Material and methods
For the current study, body weight data at ages 6 and 9 weeks of 312 F2 chickens, resulting from two-way crossbreeding between fast-growing commercial Arian line and indigenous fowls from West Azerbaijan province, were used. At the age of 70 days, DNA from blood samples of chickens was extracted and stored at -20°C. These DNAs were used to identify the genotype of each bird using the 60k Illumina Chicken SNP BeadChip, containing 54,340 SNP markers provided by Cobb Vantress with the cooperation of Aarhus University of Denmark. The phenotypic data were adjusted for sex and hatching effects, and three methods, including a linear model, random forest, and gradient boosting, were used to identify the important markers. The top ten markers for body weight traits were identified for each method. In addition, genes located within the Mb-1 region above and below the three top markers, as identified by each method in the genomic region, were determined using the NCBI and Ensemble databases from the reference genome of chicken (Gallus Gallus).
Results and discussion
Identification of important markers and the corresponding genes using machine learning methods showed that some markers and genes influencing traits might not be identified by a linear model, indicating that machine learning methods including random forest and gradient boosting were suitable tools for selecting important markers. These associated markers were GGaluGA308573, GGaluGA255033, Gga_rs13614212, Gga_rs13743072, GGaluGA258772, Gga_rs14034395, and Gga_rs13858398. By examining only 3 of the most important markers in each method, new related genes such as MAP2, ACSL1, CAMSAP2, FAM117B, SLC4A4, TIMP4, and LncRNA were identified that were not detected by the linear model in previous studies.

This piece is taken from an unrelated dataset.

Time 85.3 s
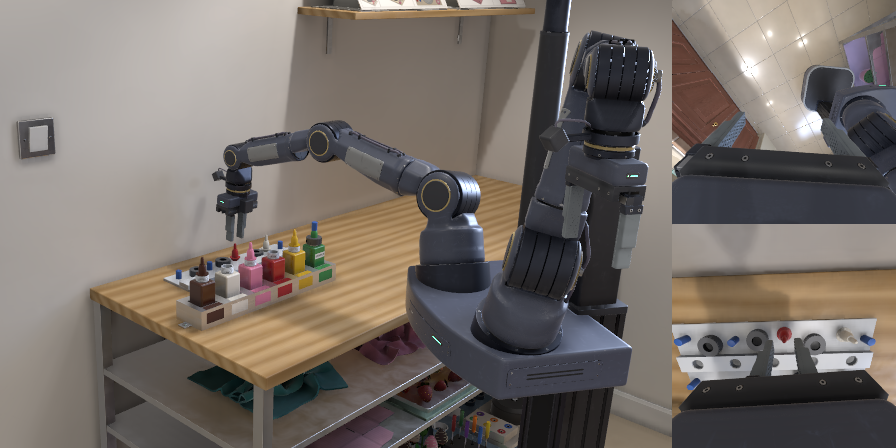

Literature results reported that these genes are regulating microtubule-stabilizing activity, cells’ shape, intestinal tissue during post-hatch development, augmenting adipogenesis, tissue growth and morphogenesis, fatty acid metabolism and abdominal fat deposition, intramuscular fat content, meat tenderness, and flavor, axon development, dendrite development, organelle organization, bicarbonate secretion and absorption, intracellular pH, and induction of apoptosis (Programmed death of cells) in chickens.
Conclusion
In this study, random forest, gradient boosting, and simple linear models were used to detect important marker’s associations with body weight traits at 6 and 9 weeks of age in broiler chickens using a 60k Chicken SNP BeadChip. The most important markers that were identified by the linear model were GGaluGA141221, GGaluGA142838. For machine learning methods, the top markers were GGaluGA308573, Gga_rs13743072, Gga_rs13614212, GGaluGA322130, and Gga_rs15763229. These markers were associated with genes that control several biochemical, physiological and biological functions in chickens. Results indicate that machine learning algorithms were able to identify new genes for body weight traits that were not previously identified by linear models.